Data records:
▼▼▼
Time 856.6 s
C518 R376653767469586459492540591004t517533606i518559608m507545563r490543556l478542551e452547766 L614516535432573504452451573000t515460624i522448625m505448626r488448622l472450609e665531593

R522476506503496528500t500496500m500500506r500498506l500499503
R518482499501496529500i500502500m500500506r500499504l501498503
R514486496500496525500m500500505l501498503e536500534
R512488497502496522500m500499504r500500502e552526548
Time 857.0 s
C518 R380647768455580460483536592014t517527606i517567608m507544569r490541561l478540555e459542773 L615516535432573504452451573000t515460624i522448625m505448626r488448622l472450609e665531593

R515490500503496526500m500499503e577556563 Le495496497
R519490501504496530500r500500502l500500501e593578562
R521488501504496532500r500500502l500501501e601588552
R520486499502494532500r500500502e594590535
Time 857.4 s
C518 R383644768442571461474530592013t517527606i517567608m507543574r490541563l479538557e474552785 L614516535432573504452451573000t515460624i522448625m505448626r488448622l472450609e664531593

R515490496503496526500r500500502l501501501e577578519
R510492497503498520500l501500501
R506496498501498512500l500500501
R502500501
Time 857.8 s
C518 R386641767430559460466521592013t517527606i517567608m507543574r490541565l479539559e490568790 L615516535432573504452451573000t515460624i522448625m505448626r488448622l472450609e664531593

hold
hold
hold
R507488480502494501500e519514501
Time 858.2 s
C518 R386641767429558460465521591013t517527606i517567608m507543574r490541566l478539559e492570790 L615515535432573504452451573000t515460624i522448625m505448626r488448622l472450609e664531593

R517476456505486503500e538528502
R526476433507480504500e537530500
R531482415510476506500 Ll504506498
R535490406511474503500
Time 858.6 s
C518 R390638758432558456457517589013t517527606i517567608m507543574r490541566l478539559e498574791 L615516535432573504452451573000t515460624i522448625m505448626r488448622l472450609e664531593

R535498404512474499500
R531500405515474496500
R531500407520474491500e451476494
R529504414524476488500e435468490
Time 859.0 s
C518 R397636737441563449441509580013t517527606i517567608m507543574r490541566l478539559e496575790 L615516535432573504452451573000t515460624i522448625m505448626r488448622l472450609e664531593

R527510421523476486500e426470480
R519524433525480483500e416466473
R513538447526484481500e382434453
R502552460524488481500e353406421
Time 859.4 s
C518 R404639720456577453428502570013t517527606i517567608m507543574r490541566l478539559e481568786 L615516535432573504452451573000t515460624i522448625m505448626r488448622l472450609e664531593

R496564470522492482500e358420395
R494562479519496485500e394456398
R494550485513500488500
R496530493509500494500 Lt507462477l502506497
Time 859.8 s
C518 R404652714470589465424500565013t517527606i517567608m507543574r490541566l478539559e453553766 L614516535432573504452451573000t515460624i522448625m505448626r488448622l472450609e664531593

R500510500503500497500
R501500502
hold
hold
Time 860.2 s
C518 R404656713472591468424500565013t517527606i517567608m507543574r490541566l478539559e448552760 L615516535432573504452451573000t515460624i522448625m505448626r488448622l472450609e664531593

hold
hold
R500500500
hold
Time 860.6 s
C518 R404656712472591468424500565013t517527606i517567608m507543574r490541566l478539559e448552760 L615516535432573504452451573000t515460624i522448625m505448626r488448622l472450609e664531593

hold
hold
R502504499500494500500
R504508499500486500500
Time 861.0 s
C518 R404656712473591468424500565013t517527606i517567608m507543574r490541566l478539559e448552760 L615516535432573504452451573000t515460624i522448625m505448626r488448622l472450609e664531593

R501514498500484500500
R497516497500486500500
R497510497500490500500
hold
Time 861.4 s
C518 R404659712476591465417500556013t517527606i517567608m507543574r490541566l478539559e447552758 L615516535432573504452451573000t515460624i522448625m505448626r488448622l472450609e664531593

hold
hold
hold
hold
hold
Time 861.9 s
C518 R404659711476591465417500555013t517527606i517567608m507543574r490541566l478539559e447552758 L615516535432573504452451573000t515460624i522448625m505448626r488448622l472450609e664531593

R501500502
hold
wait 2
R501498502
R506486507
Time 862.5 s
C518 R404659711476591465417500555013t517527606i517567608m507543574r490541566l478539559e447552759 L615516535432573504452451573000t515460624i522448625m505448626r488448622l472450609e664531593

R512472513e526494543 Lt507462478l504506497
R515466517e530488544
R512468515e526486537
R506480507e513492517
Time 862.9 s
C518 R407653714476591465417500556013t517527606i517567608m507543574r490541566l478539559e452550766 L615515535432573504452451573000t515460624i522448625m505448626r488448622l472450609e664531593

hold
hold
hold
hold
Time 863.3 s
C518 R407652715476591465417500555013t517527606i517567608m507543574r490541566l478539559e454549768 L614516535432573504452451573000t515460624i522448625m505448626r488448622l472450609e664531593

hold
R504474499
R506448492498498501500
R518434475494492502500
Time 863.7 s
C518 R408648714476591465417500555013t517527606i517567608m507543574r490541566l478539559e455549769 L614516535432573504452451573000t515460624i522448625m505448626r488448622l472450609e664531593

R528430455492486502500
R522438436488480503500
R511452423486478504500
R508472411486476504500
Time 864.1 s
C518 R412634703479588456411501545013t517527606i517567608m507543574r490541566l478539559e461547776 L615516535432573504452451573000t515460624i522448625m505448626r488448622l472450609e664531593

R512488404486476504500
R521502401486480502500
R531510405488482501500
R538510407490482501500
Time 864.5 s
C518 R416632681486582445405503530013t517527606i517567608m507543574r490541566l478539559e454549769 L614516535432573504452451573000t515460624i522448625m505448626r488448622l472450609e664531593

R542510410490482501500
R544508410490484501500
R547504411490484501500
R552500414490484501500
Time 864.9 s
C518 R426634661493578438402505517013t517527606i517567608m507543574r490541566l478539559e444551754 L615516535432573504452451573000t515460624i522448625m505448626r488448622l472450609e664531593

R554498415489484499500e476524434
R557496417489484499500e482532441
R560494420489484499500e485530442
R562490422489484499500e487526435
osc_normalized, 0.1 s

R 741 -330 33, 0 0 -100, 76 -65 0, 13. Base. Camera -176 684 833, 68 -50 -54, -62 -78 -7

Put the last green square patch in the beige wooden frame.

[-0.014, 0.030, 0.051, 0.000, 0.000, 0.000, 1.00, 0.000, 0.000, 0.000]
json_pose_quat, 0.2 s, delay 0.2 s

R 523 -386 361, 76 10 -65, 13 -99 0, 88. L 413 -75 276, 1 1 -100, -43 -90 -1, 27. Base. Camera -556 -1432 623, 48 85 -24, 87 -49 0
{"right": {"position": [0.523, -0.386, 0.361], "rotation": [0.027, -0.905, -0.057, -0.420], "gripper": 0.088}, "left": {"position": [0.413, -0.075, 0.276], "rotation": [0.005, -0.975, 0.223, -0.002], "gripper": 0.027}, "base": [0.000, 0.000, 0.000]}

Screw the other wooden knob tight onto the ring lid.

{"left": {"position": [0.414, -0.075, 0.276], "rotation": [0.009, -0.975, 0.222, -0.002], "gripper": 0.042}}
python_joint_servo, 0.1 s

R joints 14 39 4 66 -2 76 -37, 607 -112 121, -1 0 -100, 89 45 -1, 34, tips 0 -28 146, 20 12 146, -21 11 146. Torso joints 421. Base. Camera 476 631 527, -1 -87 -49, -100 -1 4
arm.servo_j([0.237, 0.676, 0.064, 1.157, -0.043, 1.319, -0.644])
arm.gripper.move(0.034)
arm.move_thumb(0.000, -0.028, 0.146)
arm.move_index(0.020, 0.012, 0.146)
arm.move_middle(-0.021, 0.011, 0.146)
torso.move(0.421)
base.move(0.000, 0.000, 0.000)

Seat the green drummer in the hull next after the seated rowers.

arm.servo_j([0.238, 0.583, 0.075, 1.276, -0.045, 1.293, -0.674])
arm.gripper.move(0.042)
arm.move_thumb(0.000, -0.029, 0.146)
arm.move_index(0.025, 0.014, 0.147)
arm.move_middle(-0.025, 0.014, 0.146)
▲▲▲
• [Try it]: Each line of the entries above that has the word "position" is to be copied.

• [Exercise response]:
{"right": {"position": [0.523, -0.386, 0.361], "rotation": [0.027, -0.905, -0.057, -0.420], "gripper": 0.088}, "left": {"position": [0.413, -0.075, 0.276], "rotation": [0.005, -0.975, 0.223, -0.002], "gripper": 0.027}, "base": [0.000, 0.000, 0.000]}
{"left": {"position": [0.414, -0.075, 0.276], "rotation": [0.009, -0.975, 0.222, -0.002], "gripper": 0.042}}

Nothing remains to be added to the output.